South African automotive manufacturer

Ford Southern Africa, officially Ford Motor Company of Southern Africa Pty Ltd, is a South African automotive manufacturer with its headquarters in Pretoria, Gauteng.

The company is a wholly owned subsidiary of US automotive group Ford Motor Company. As of 2024, Ford had the fourth-largest market share in South Africa with about 10% of the market.

== History ==
The company was founded in 1923. A year later, the first Model Ts were assembled in Port Elizabeth. This made Ford the first automobile manufacturer in South Africa.

The assembly plant in Silverton near Pretoria was opened in 1967 (according to other sources 1968).

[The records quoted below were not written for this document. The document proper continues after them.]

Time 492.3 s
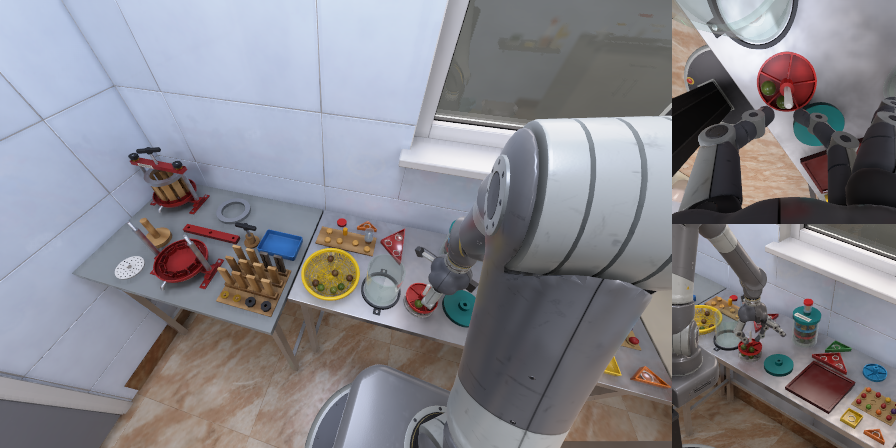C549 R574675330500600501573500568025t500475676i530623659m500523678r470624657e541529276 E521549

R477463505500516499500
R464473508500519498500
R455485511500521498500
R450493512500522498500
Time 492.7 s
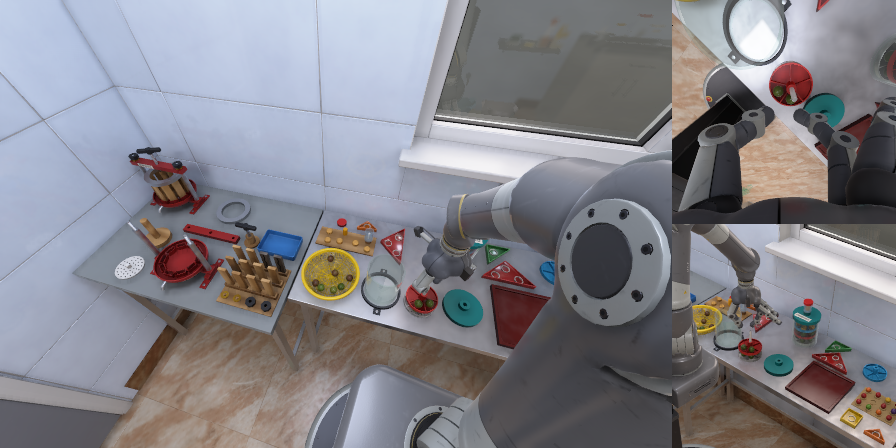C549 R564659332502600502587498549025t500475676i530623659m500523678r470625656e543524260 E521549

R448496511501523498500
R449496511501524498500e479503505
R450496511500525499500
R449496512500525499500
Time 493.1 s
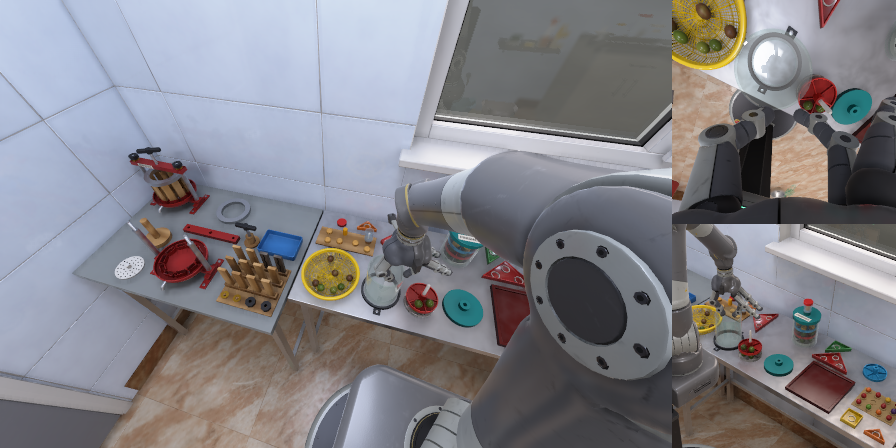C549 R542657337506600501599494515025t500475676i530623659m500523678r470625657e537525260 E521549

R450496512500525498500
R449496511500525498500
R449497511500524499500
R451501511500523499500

Together with Sigma Motor Corporation, which at that time belonged to Anglo American plc and produced Mazda models for the local market, Ford founded the South African Motor Corporation (Samcor) in 1985. In 1988, Ford withdrew from South Africa for economic and political reasons.

Samcor produced car and commercial vehicle models of the Ford and Mazda brands as well as the South African version of the Mazda 323 as Sao Penza.

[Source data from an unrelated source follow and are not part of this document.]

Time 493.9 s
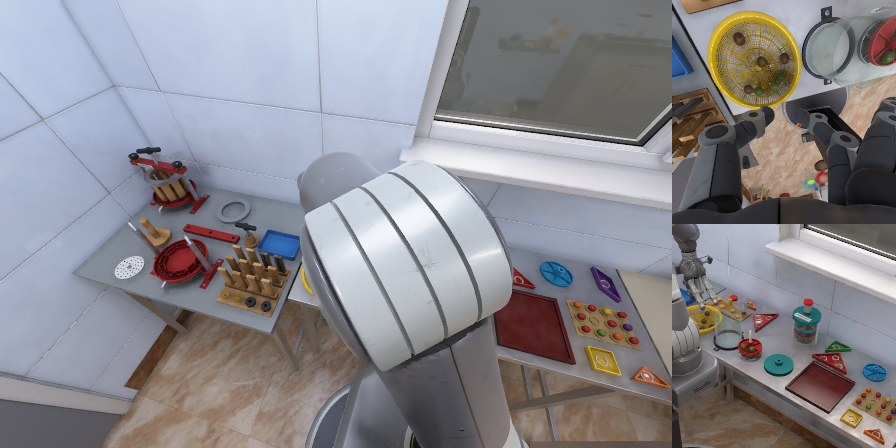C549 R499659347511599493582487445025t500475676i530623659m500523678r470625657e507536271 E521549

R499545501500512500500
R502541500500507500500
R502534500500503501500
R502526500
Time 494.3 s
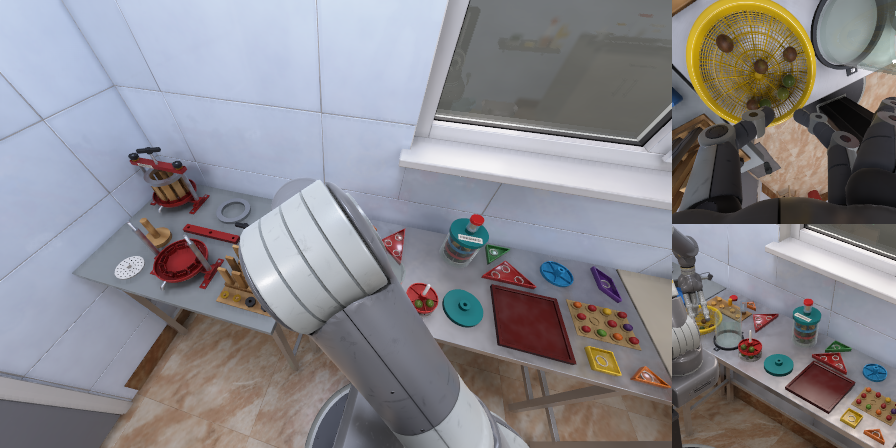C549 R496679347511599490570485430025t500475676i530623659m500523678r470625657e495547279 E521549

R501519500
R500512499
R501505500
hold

A source confirms the sale of the Mazda 323 under the Sao Penza brand name in the UK between 1991 and 1992.

With the renewed takeover of Samcor shares (45%) in 1994 Ford returned to South Africa.

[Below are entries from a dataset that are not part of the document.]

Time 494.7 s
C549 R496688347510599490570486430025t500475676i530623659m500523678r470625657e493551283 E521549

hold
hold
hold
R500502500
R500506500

In 2000 Ford took over the majority of the Samcor shares, which became the Ford Motor Company of Southern Africa. Since 2014, the Mazda brand has again been distributed via its own dealer network.

The Ford Ranger is currently produced in Silverton. In addition, the FMCSA has an engine factory opened in Struandale near Port Elizabeth in 1964. The units manufactured there are exported to 148 countries.

==Models==
From 1971 to 1987, the Ford Cortina Pick-up (from 1982: Ford P100) was manufactured in South Africa. It was based on the respective Cortina model and was exported to Europe from 1982.

After the merger with Samcor, Ford began to badge-engineer its European models - Ford Escort and Ford Sierra - with Mazda-based Ford Laser / Ford Meteor and Ford Telstar. The Ford Husky was based on the Mitsubishi L300.

The model Sierra XR8 achieved international fame, of which a total of 250 vehicles were produced between 1984 and 1988. The vehicle, which can be recognized externally by the air inlets on the bonnet, made around 209 hp with a displacement of 5 liters.